Esasında, teknoloji geliştirmek ve çalışma esaslarını belirlemek bir nevi hukuk kuralı koymaktır. Bir bilişim sistemini veya teknolojiyi tasarlayan ve nasıl kullanacağını belirleyen, aslında hukuki düzlemin çerçevesini de çizmektedir. Kural koymaktadır. Bu sebepledir ki, bilişim ve teknoloji hukukunun en temel kaynağı, bilişim ve teknoloji standartlarıdır. Aynı doğrultuda, teknolojiyi geliştirenler, standartları belirleyenler organik olmasa da fonksiyonel manada kanun koyuculardır.

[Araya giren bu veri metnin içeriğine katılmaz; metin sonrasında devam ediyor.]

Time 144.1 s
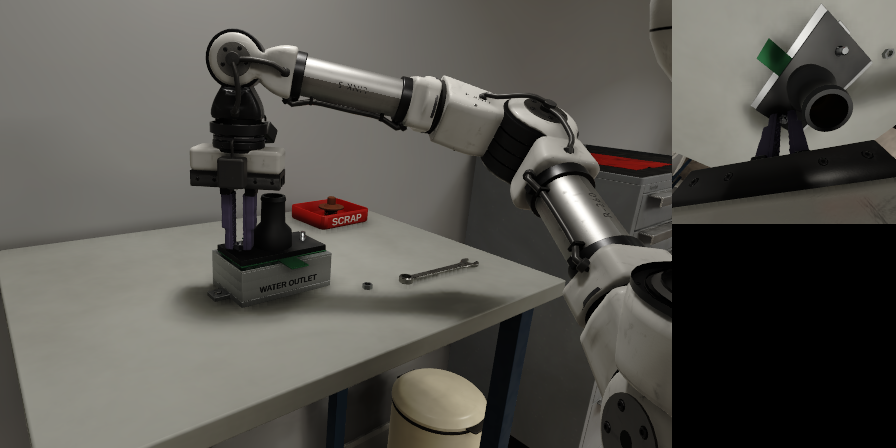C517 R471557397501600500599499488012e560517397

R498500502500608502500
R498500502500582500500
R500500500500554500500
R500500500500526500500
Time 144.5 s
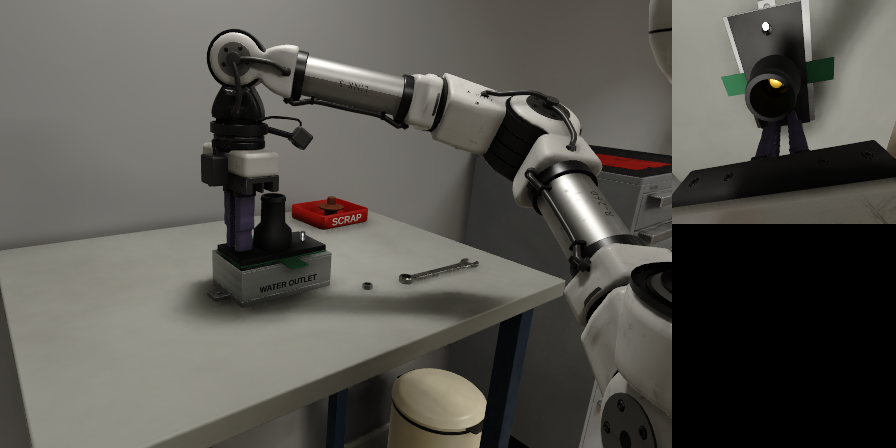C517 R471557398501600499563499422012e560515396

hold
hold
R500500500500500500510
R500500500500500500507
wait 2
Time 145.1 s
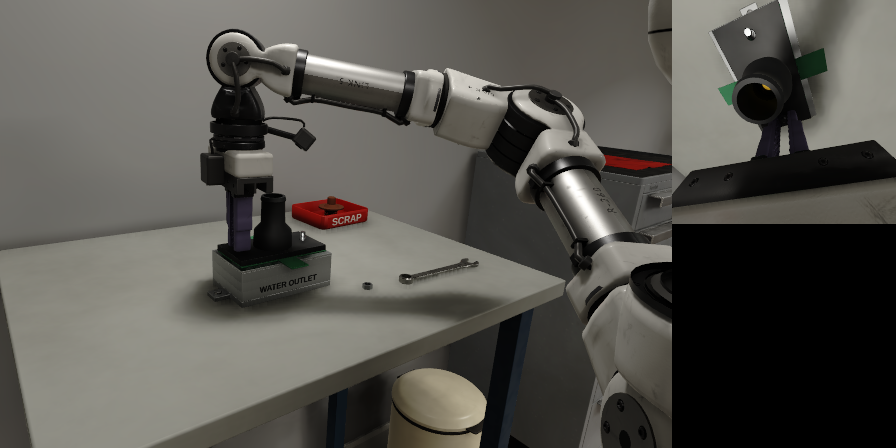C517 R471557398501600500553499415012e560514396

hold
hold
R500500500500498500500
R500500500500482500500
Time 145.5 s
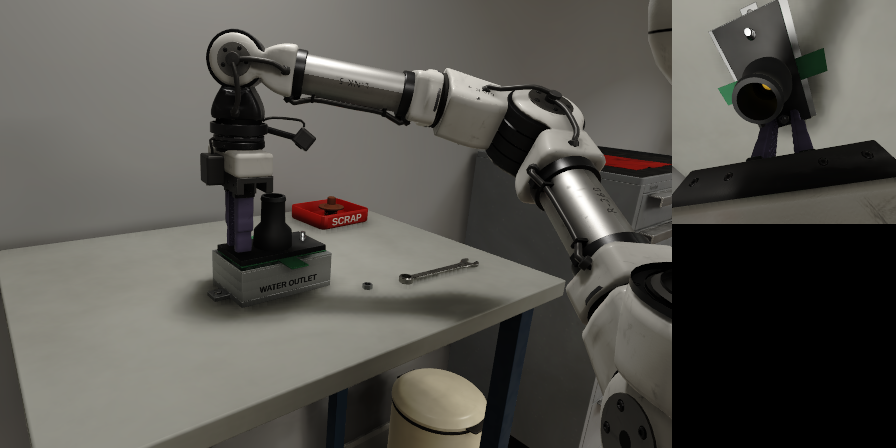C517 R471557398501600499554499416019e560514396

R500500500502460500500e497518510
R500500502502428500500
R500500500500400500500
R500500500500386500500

Bilişim ve teknolojinin standartlarının anlaşılmasıyla, bilişim ve teknolojinin özünde yatan gizli kodun, hukuk kuralının anlanması mümkündür. Hukuk, içinden doğduğu toplumun çizdiği çerçeveye uygun olarak, bilişim ve teknolojiye emreder, teknolojiyi yeniden tasarlatmaya çalışır. Bu emirlere teknoloji direndiği durumlarda, yaptırımlarla bu teknolojiyi ya yasaklamaya çalışır ya da kullanımını külfetli bir hale getirir.

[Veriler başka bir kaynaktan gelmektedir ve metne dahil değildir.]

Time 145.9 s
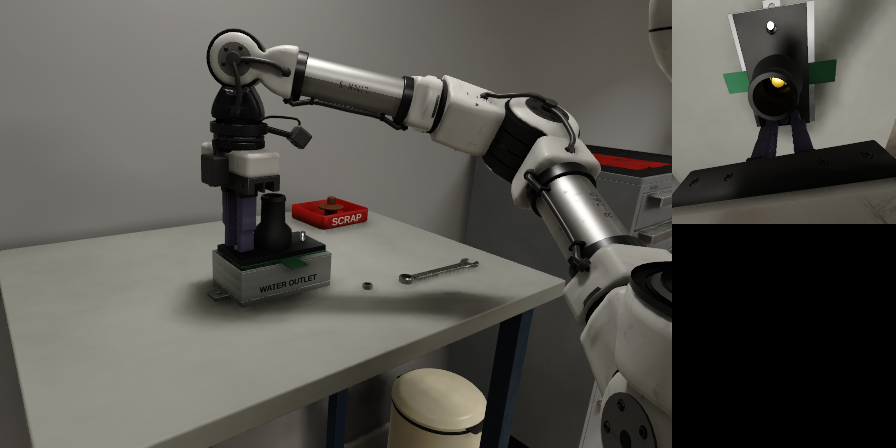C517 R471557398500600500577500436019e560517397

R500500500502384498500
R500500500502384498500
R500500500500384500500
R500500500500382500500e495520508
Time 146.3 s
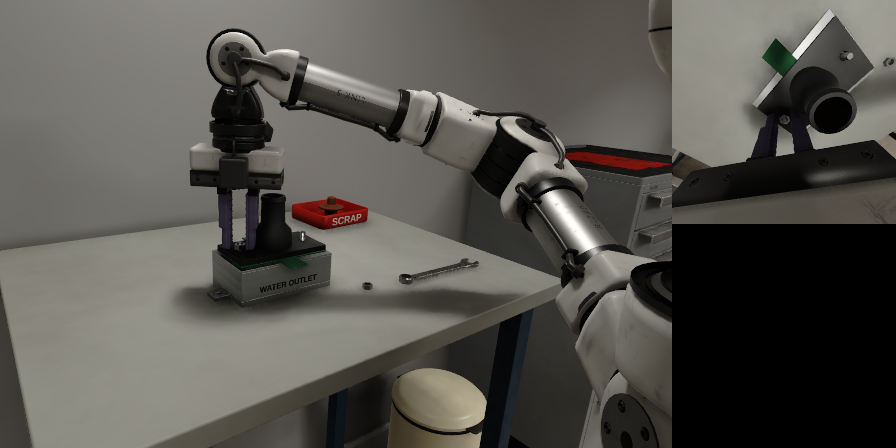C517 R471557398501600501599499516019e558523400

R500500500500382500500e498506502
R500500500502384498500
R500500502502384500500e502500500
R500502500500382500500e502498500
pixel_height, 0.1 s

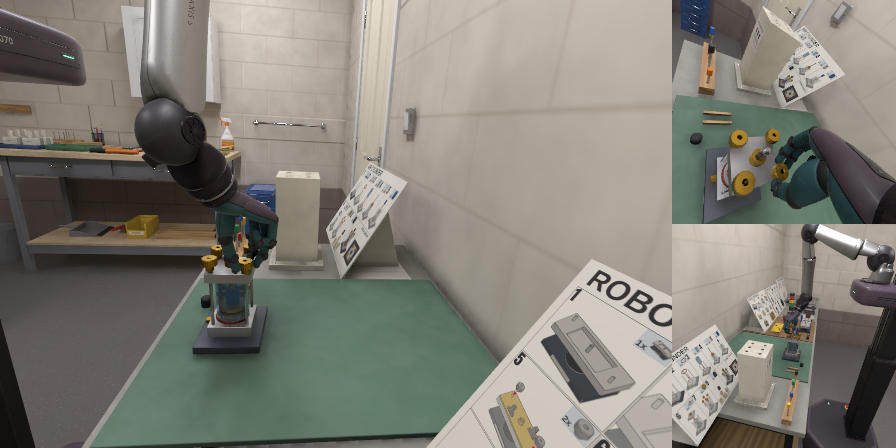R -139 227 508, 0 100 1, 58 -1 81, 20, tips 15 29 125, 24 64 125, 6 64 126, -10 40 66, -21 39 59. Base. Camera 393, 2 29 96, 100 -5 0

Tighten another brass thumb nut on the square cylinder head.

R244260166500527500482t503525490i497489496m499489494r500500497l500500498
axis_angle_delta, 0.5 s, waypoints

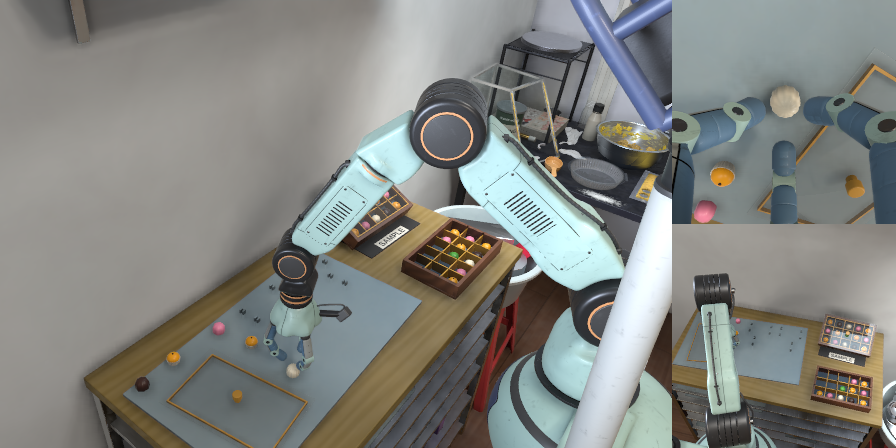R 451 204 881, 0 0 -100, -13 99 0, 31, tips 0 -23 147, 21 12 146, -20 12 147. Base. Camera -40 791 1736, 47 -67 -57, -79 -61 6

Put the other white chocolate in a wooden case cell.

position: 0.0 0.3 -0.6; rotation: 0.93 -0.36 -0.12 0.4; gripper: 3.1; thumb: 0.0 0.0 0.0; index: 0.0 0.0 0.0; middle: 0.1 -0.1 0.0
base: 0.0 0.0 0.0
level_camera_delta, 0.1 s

Hukuk çatışan menfaatler arasında denge bulma sanatıdır. Hukuk, bir taraftan bireylere ticaret yapma olanağı tanırken, bir yandan da kısıtlamalar ve yasaklar koyarak bu hakkın kötüye kullanılmasını önler. Örneğin, teknolojinin mahremiyet alanına ölçüsüz girmesi durumunda teknolojinin yeniden tasarlanması için (privacy by design) emir verir. Tasarımda mahremiyet bunun örneğidir. Teknolojinin sadece belirli kişilere göre dizayn edilmesi durumunda da hukuk emredici olur ve “herkes için tasarım” (design for all) şeklinde kural koyar.

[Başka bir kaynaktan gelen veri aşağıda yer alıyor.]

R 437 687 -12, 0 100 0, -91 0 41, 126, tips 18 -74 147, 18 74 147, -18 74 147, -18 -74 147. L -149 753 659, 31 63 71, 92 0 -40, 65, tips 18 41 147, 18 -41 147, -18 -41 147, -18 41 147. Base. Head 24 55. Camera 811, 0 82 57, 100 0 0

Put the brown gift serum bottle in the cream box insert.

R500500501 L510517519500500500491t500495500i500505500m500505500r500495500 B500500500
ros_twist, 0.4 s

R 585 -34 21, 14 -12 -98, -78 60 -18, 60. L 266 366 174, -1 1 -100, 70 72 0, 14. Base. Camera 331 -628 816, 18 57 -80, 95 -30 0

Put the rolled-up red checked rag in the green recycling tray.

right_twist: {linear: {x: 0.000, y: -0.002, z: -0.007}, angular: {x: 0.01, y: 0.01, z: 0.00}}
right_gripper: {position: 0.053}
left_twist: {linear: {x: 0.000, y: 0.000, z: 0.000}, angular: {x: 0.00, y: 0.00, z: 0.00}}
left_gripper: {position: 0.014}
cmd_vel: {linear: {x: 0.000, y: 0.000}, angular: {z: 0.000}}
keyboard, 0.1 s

Hukuk, yeni alanlara da ön açar. Privacy engineering bunun en güncel örneği. Mahremiyete ilişkin kuralların teknik olarak nasıl uygulanacağı müstakil bir mühendislik çalışma alanı haline gelmiştir.
Özünde bilişim ve hukuk birbirinden çok da farklı disiplinler değildir. Bilişim, teknik bir sorunu çözmek için uğraşır, hukuk ise sosyal bir sorunu. İkisi de sorun çözücüdür. Kurallar koyarak bir neticeye varmaya çalışır. Hukuk, sosyal bir problemi çözmek için kullanılan bir yöntemdir. Hukukun arkasındaki matematik ve bilişimin arkasındaki norm tespit edilirse, iki alanın özü daha iyi anlaşılır.
Bilişim ve hukuk arasındaki ilişki bilişim suçlarında daha somutlaşmaktadır. Her suçun bir kanuni tanımı vardır ve bu tanım suçu soyut olarak tanımlar. Bu çizilen soyut çerçeve veya şablon somut olaya uygulanmak suretiyle suçun varlığı tespit edilir. Her suç, aslında bir yazılım gibi değişkenler, döngüler, fonksiyonlar, koşul yapıları, diziler ve algoritmalar şeklinde formüle edilebilir. Yazılımcı sıfatıyla kanun koyucu programı yazar; yargı ise somut bir uyuşmazlıkta verileri girerek, değişkenleri tanımlayarak programı çalıştırır ve bir karara varır. Elbette uyuşmazlıklar, her zaman steril ve de basit değildir. Uyuşmazlıkların belirli aşamalarında, yani belirli döngülerin sonunda, hâkimin müdahale etmesi, vicdanına ve muhakemesine dayalı olarak bir tercihte bulunması ve nihayetinde bir karar vererek bir sonraki döngüye geçmesi gerekir.
Bilişim ve teknolojiyi düzenlemeye ilişkin ilk dönemlerdeki kurallar, hukuk kuralarından ziyade etik ilkeler, davranış kuralları ve teknik tabirle soft-law dediğimiz bağlayıcılığı olmayan yumuşak hukuk kuralları şeklindeydi. Zamanla bu kurallar kodifiye edilmeye başlanmış ve dinamik ve disiplinler arası bir alan olan Bilişim ve Teknoloji Hukuku ortaya çıkmıştır.